如何用tm包中的单词删除括号?

时间:2015-10-16 11:08:17

标签: r tm punctuation

我们说我在这样的文件中有部分文本:

"Other segment comprised of our active pharmaceutical ingredient (API) business,which..."

我想删除"(API)",它需要在

之前完成
corpus <- tm_map(corpus, removePunctuation) 

删除&#34;(API)&#34;后,它应如下所示:

"Other segment comprised of our active pharmaceutical ingredient business,which..."

我搜索了很长时间,但我只能找到关于删除括号的答案,我内心中的单词也不想出现在语料库中。

我真的需要有人给我一些提示。

2 个答案:

答案 0 :(得分:1)

如果它只是单个单词,那么(未经测试)如何:

removeBracketed <- content_transformer(function(x, ...) {gsub("\\(\\w+\\)", "", x)})
tm_map(corpus, removeBracketed)

答案 1 :(得分:1)

您可以使用更智能的标记器,例如 quanteda 包中的标记器,removePunct = TRUE将自动删除括号。

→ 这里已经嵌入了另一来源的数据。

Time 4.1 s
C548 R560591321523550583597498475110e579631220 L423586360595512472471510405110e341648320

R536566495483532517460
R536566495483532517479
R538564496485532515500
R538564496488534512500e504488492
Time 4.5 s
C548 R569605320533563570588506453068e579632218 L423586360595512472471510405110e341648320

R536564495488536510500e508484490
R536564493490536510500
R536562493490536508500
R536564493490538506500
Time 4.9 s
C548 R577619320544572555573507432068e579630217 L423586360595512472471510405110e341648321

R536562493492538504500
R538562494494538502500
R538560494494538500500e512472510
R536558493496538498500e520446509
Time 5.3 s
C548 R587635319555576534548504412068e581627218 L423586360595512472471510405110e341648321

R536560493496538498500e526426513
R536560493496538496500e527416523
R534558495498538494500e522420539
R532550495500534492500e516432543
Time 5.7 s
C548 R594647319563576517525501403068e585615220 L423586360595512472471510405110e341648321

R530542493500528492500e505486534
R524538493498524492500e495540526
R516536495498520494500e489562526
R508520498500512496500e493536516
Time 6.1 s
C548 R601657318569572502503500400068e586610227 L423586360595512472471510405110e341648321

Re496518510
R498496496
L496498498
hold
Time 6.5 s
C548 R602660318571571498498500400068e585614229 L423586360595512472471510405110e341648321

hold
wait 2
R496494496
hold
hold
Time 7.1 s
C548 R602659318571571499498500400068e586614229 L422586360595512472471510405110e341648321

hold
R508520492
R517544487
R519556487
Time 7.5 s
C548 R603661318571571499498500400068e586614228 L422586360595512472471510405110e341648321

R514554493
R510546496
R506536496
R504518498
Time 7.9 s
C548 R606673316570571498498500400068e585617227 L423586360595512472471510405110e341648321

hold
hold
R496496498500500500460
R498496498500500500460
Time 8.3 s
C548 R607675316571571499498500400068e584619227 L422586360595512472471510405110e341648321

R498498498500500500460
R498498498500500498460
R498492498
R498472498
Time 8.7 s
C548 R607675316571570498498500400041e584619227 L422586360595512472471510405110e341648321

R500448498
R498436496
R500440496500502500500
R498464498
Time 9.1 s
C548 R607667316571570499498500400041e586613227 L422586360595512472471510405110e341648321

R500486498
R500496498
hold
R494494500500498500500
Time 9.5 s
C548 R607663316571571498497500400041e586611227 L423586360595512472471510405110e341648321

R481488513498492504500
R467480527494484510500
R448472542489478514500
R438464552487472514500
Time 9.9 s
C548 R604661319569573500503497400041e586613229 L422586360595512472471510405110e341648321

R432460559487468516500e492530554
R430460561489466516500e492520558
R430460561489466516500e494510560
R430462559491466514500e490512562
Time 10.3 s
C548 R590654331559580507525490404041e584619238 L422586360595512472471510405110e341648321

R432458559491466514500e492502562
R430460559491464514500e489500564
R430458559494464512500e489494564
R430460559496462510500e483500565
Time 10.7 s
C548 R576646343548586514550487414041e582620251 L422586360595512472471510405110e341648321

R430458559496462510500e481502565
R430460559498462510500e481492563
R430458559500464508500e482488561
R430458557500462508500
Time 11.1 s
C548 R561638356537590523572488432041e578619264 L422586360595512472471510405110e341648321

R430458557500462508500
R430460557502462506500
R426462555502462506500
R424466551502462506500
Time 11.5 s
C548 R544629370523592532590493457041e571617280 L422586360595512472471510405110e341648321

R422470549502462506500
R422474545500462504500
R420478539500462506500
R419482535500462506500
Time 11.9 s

quanteda::tokenize(txt, removePunct = TRUE)
## tokenizedText object from 1 document.
## Component 1 :
##  [1] "Other"          "segment"        "comprised"      "of"             "our"            ## "active"         "pharmaceutical"
##  [8] "ingredient"     "API"            "business"       "which"         

<强>加了:

如果您想先将文字标记,那么您需要lapply gsub,直到我们在 quanteda valuetype添加正则表达式removeFeatures.tokenizedTexts() STRONG>。但这可行:

# tokenized version
require(quanteda)
toks <- tokenize(txt, what = "fasterword", simplify = TRUE)
toks[-grep("^\\(.*\\)$", toks)]
## [1] "Other"             "segment"           "comprised"         "of"                "our"               "active"           
## [7] "pharmaceutical"    "ingredient"        "business,which..."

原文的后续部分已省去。